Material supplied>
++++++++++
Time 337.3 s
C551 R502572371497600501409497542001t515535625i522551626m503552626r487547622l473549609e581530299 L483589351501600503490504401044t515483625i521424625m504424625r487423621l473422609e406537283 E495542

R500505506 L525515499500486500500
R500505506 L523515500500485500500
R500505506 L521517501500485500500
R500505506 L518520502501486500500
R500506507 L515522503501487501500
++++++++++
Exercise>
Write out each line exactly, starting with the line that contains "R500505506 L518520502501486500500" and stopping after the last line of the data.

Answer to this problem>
R500505506 L518520502501486500500
R500506507 L515522503501487501500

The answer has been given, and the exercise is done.